Berdasarkan latar belakang yang telah dipaparkan, masalah utama penelitian

adalah “Bagaimana kesejahteraan subjektif buruh di PT. Laksana Tekhnik Makmur?”

dari masalah umum tersebut, ada tiga pertanyaan penelitian sebagai berikut:

1. Bagaimana kondisi kesejahteraan subjektif buruh dilihat dari penilaian aspek

kognitif terhadap pengalaman bekerja di PT. Laksana Tekhnik Makmur?

2. Bagaimana kondisi kesejahteraan subjektif buruh dilihat dari penilaian aspek

afektif terhadap pengalaman bekerja di PT. Laksana Tekhnik Makmur?

3. Apa saja faktor-faktor yang memengaruhi kesejahteraan subjektif buruh di PT.

Laksana Tekhnik Makmur?

D. Tujuan Penelitian

Adapun tujuan umum dalam penelitian ini adalah mendeskripsikan fakta

empirik mengenai kesejahteraan subjektif buruh yang bekerja di PT. Laksana

Tekhnik Makmur. Tujuan khusus penelitian ini yaitu mendeskripsikan fakta empirik

mengenai:

1. kondisi kesejahteraan buruh berdasarkan penilaian aspek kognitif.

2. kondisi kesejahteraan buruh berdasarkan penilaian aspek afektif.

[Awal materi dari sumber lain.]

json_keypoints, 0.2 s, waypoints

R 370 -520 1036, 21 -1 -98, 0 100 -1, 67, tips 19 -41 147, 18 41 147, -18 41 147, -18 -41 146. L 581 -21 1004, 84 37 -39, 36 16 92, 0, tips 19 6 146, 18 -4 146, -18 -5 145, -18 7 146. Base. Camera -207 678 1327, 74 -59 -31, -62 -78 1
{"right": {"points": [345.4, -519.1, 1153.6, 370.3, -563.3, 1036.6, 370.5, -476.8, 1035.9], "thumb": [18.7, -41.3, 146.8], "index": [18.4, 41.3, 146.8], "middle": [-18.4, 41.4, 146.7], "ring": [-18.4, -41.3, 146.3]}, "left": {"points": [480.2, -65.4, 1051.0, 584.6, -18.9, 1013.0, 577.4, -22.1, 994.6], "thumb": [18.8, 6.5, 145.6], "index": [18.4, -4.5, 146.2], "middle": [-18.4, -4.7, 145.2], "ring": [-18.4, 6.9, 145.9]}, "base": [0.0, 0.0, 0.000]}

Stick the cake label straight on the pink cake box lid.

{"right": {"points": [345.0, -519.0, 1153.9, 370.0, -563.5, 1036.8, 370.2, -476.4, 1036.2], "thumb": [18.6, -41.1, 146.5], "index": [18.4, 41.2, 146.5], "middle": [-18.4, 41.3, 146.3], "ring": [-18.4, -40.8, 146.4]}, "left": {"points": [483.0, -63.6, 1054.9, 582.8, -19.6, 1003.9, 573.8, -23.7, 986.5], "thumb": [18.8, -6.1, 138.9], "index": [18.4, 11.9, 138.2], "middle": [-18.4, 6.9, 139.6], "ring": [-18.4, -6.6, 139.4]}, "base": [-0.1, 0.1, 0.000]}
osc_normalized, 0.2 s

3. faktor-faktor yang memengaruhi kesejahteraan subjektif buruh.


E. Manfaat Penelitian

Penelitian ini memiliki manfaat baik secara teoretis maupun praktis. Manfaat

secara teoretis yang didapatkan dari penelitian ini adalah sebagai berikut:

1. memperluas bidang kajian mengenai buruh yang difokuskan pada kesejahteraan

untuk mengembangkan wawasan di bidang psikologi industri.

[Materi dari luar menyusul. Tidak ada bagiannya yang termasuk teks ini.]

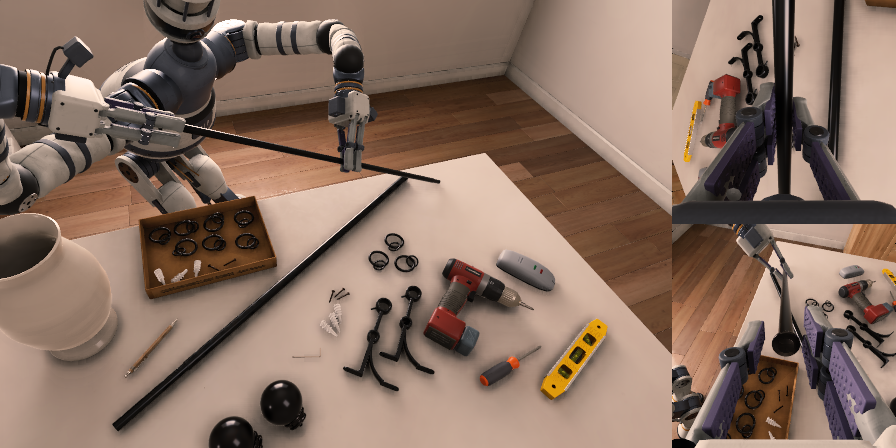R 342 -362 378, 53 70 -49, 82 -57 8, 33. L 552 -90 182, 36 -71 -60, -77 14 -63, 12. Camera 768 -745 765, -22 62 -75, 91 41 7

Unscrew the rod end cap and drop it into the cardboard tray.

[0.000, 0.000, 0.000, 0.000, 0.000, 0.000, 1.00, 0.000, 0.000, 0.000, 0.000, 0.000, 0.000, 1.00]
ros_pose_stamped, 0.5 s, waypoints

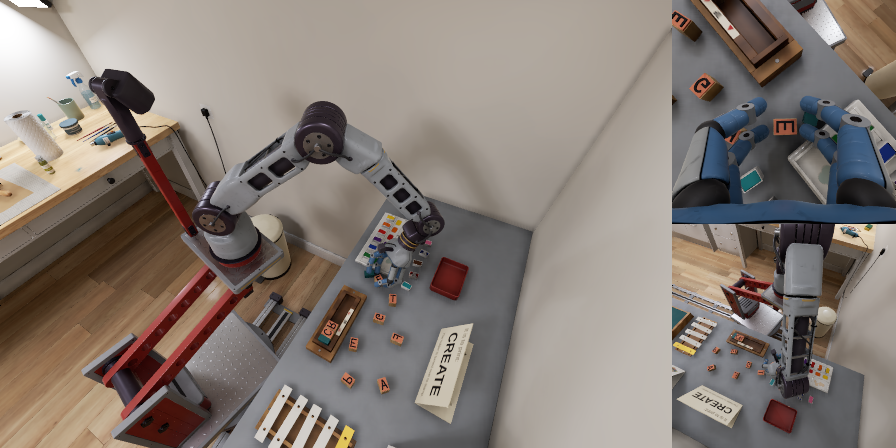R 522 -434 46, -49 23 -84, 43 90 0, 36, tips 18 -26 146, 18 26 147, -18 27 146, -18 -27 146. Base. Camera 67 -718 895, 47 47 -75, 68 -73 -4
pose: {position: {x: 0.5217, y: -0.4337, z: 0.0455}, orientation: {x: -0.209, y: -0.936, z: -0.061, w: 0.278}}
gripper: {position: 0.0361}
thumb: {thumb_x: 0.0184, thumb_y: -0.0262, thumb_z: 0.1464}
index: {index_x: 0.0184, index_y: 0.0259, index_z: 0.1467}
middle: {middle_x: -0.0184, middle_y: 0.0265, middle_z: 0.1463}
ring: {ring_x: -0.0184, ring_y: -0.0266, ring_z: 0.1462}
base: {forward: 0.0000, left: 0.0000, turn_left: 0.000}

2. bagi peneliti selanjutnya hasil penelitian ini dapat dijadikan acuan untuk

mengembangkan penelitian tentang kesejahteraan subjektif. Lebih baik lagi

peneliti selanjutnya dapat menyusun program pengembangan menuju sumber

daya manusia yang sejahtera.

Adapun manfaat praktis dari penelitian bagi perusahaan yaitu data dalam

penelitian ini dapat digunakan sebagai bahan acuan untuk lebih memperhatikan

kebutuhan buruh di lingkungan pabrik dan kesejahteraan buruh terutama untuk

menyusun kebijakan kerja seperti upah, jam kerja, dan jaminan sosial serta dapat

memberikan pemeliharaan dan pengembangan sumber daya manusia secara adil.